После тридцать восьмого года, когда час этот минул, никто уже не был под началом деда, пока не вернулись из эвакуации жильцы Песочного дома. Обнаружив свои квартиры занятыми, они ютились у родственников в разных концах Москвы и вели затяжную борьбу с оккупантами, исписывая груды бумаг заявлениями, прошениями и жалобами. Дед решительно объединил под своим началом мрачных отцов семейств, разъяренных жен и вопящих младенцев и повел это живописное войско по лестницам Песочного дома. Оккупанты разговаривали через щели, теребили дверные цепочки, ругались или плакали и простодушно сетовали на огромные взятки, врученные Пиводелову, но освобождать квартиры дружно отказывались. Тогда дед изменил тактику, двинул отряд в открытую атаку на жилищное управление, но и тут решительной победы не достиг. Порвать глубоко эшелонированную оборону Пиводелова не удалось, и дед решил заручиться поддержкой большого начальства, чтобы подавить противника с воздуха.
О большом начальстве - своих прежних сослуживцах, избежавших его судьбы, дед исподволь наводил справки и навестил двоих, прося помочь вернуться на фронт. Оба они хлопотать за него отказались, и, поняв, что пришелся не ко двору, дед начальство больше не беспокоил.
Потолкавшись но тыловой жизни и поразмыслив, дед простил их и понял, что явился не ко времени. Он взглянул на себя со стороны - и увидел призрака, выходца с того света, некстати пригрезившегося мертвеца. Но сослуживцы его были людьми глубоко штатскими, могли испугаться, могли и не понять, как нужно ему на фронт. Дед пытался разыскать уцелевших в чистках собратьев по оружию, но те были на фронте. Кроме одного.
В начале гражданской был у него на примете расторопный и толковый эскадронный, которому, получив первую дивизию, вверил он свой штаб. И когда с дивизионных деда попросили, начштаба при своей должности уцелел. Теперь дед обнаружил его в НКГБ - Народном Комиссариате Где Бьют - и даже усомнился, тот ли, и под сердцем сквозняком потянуло. Но выбирать не приходилось, и решился он пойти на прием к своему бывшему начштаба.

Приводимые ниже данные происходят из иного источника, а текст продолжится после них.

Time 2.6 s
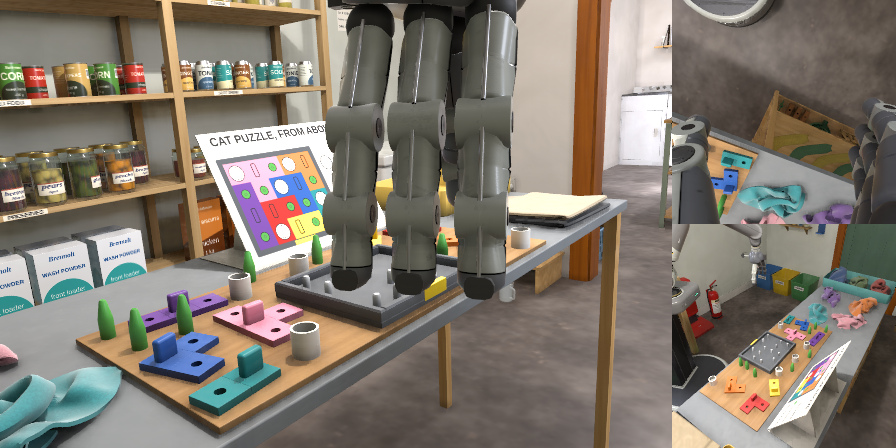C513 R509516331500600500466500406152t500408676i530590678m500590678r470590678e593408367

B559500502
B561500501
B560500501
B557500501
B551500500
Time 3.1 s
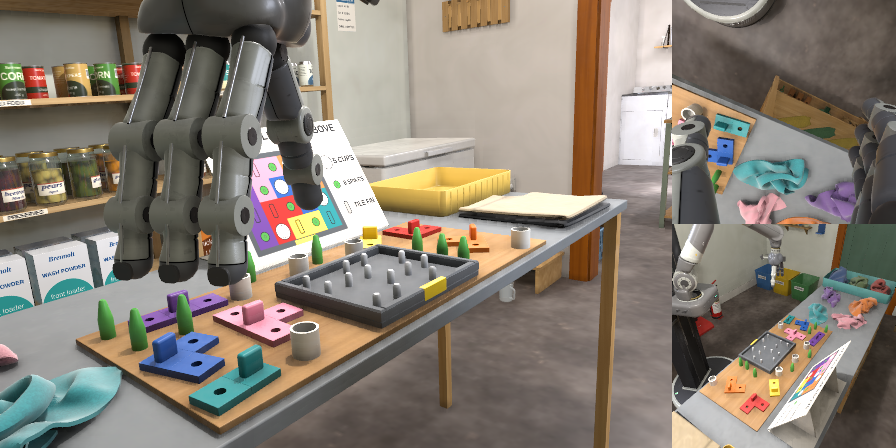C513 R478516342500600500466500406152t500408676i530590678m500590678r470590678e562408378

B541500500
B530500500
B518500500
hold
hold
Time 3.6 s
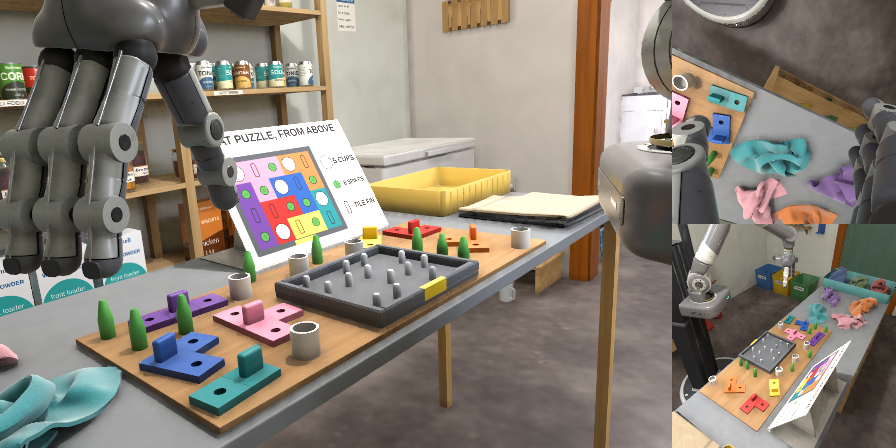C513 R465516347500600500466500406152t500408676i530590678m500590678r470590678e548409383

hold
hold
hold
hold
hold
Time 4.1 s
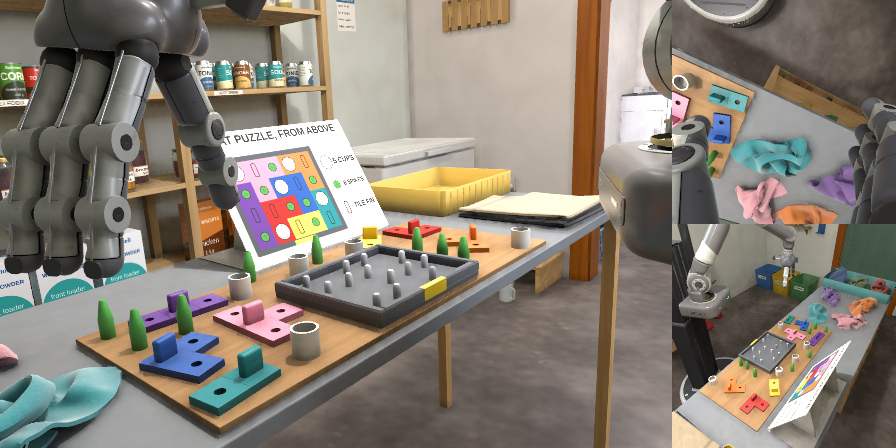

"Войну человек понюхал, поймет, каково это в тылу сидеть такому, как я, думал дед, затягиваясь в мундир и молодецки поводя плечами. - Но это после. А начну с эвакуашек бездомных. Это же произвол - людей на улицу выгонять. Да еще с детьми". Напоследок дед посмотрел заготовленный для этого случая текст общего заявления, напечатанный на машинке оставшегося без квартиры эвакуированного профессора.
Странствующая машинка хромала на буквы "X" и "М", которые отпечатывались несколько боком и только в заглавном варианте. Перечитав напоследок заявление, дед оценил его простоватую иронию, усмехнулся и свернул бумагу трубочкой. Потом щелкнул каблуками у бабусиной постели, гвардейски кашлянул в нос, поцеловал Авдейку и отправился собирать подписи под хмыкающим документом.
# # #
Авдейка мыл посуду кончиками пальцев, торчавшими из бинтов. Он медлил идти во двор и остановился, когда мыть стало нечего. Тарелки высились китайской башенкой, лежали в ряд ножи с истаявшими лезвиями и сгорбленные вилки. С мучительностью Болонкиного верещания закручивался штопор.
- В Пятом манку дают, - сообщила Иришка.
Она сбросила уличные туфли, шмыгнула в свою комнату и стала ходить там. Авдейка слушал-слушал, а потом не выдержал и приоткрыл дверь.
- Ты что ходишь?
- Надо так. Мне одна тетя сказала - женщина должна так ходить, чтоб в ней ветер отзывался. Они кувшины на голове носят, такие женщины. Это на Востоке. Вот в них ветер и отзывается. Как в лозе.
- Это которой бьют?
- Дурак.
Авдейка обиделся и ушел к себе. Бабуся лежала, прикрыв веками какое-то усилие, а лиса на картине перебегала ручей и не могла перебежать.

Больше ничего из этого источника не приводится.